- Paradigms: Declarative, Logic programming
- Family: Datalog
- Stable release: 2.3
- Typing discipline: Static
- License: UPL
- Filename extensions: .dl
- Website: souffle-lang.github.io

Influenced by
- Datalog

= Soufflé (programming language) =

Parallel logic programming language

Soufflé is an open source parallel logic programming language, influenced by Datalog. Soufflé includes both an interpreter and a compiler that targets parallel C++. Soufflé has been used to build static analyzers, disassemblers, and tools for binary reverse engineering.
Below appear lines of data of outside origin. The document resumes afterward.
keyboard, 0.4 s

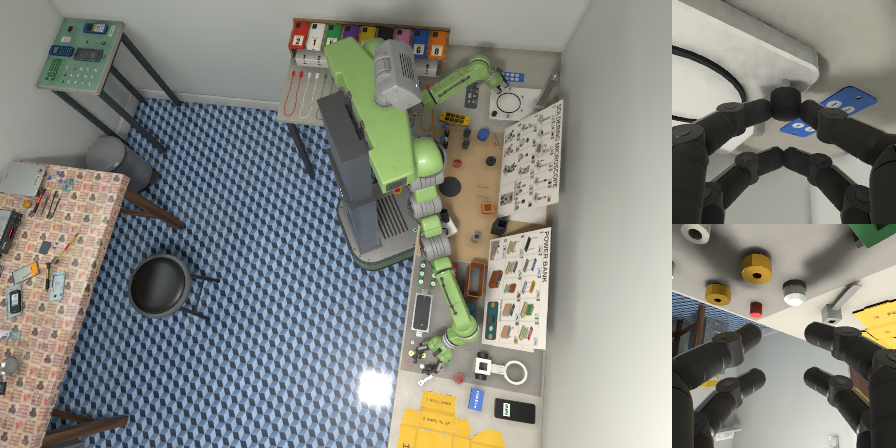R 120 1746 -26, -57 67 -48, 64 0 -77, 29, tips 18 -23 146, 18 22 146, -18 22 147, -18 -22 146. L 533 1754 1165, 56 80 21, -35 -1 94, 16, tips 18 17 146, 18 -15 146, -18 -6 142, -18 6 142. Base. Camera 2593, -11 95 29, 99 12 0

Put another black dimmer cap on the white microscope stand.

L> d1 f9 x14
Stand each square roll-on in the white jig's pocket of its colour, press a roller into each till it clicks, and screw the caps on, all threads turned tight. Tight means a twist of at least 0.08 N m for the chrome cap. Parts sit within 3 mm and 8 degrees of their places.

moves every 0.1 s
Soufflé is considered by academic researchers to be high-performance and "state of the art," and is often used in benchmarks in academic papers.
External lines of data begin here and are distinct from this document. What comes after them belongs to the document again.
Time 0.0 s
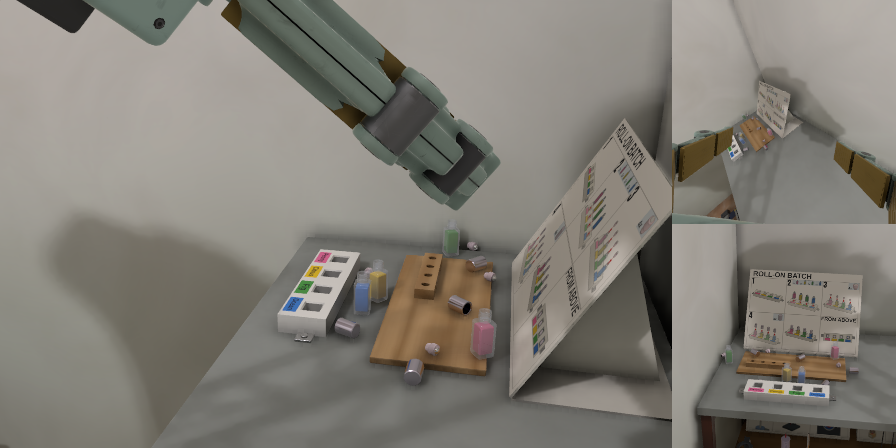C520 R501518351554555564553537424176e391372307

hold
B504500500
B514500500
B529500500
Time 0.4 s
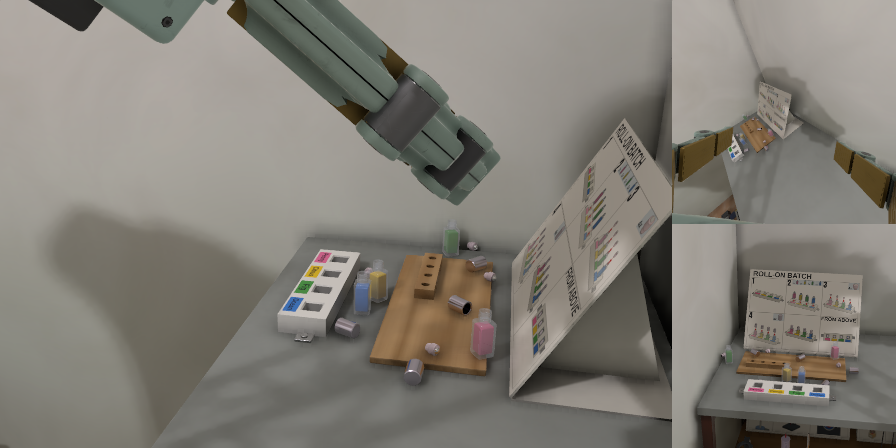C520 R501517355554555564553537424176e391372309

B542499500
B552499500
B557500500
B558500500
== Programming examples ==
Given a set of edges in a graph, the following program computes the set of (directed) paths between any two nodes. This is also known as the transitive closure of the edge relation.
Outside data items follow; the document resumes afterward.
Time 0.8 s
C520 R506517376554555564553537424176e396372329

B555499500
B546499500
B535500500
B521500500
.decl edge(x:number, y:number)
.input edge

.decl path(x:number, y:number)
.output path

path(x, y) :- edge(x, y).
path(x, y) :- path(x, z), edge(z, y).

== Features ==
- An interpreter and a compiler that targets parallel C++ (C++ that uses OpenMP). Both the interpreter and compiler use semi-naïve evaluation.
- Stratified negation
- Aggregation
- Automatic index selection
- Specialized parallel data structures, including disjoint-sets, B-trees, and tries.
- Static typing
- Records and algebraic data types
- A foreign function interface

=== Related tools ===
In addition to a compiler and an interpreter, the Soufflé project also publishes:

- a profiler,
- a "provenance"-based debugger,
- an "auto-scheduler" (also called a "join optimizer") that chooses efficient query plans based on a profile, as in profile-guided optimization.

== Applications ==

Soufflé has been used to build static analyzers, including:

- A pointer analysis for Java
- A control-flow analysis for Scheme
- Various analyses for smart contract languages

It has also been used to build tools for binary analysis, including reverse engineering, and disassemblers.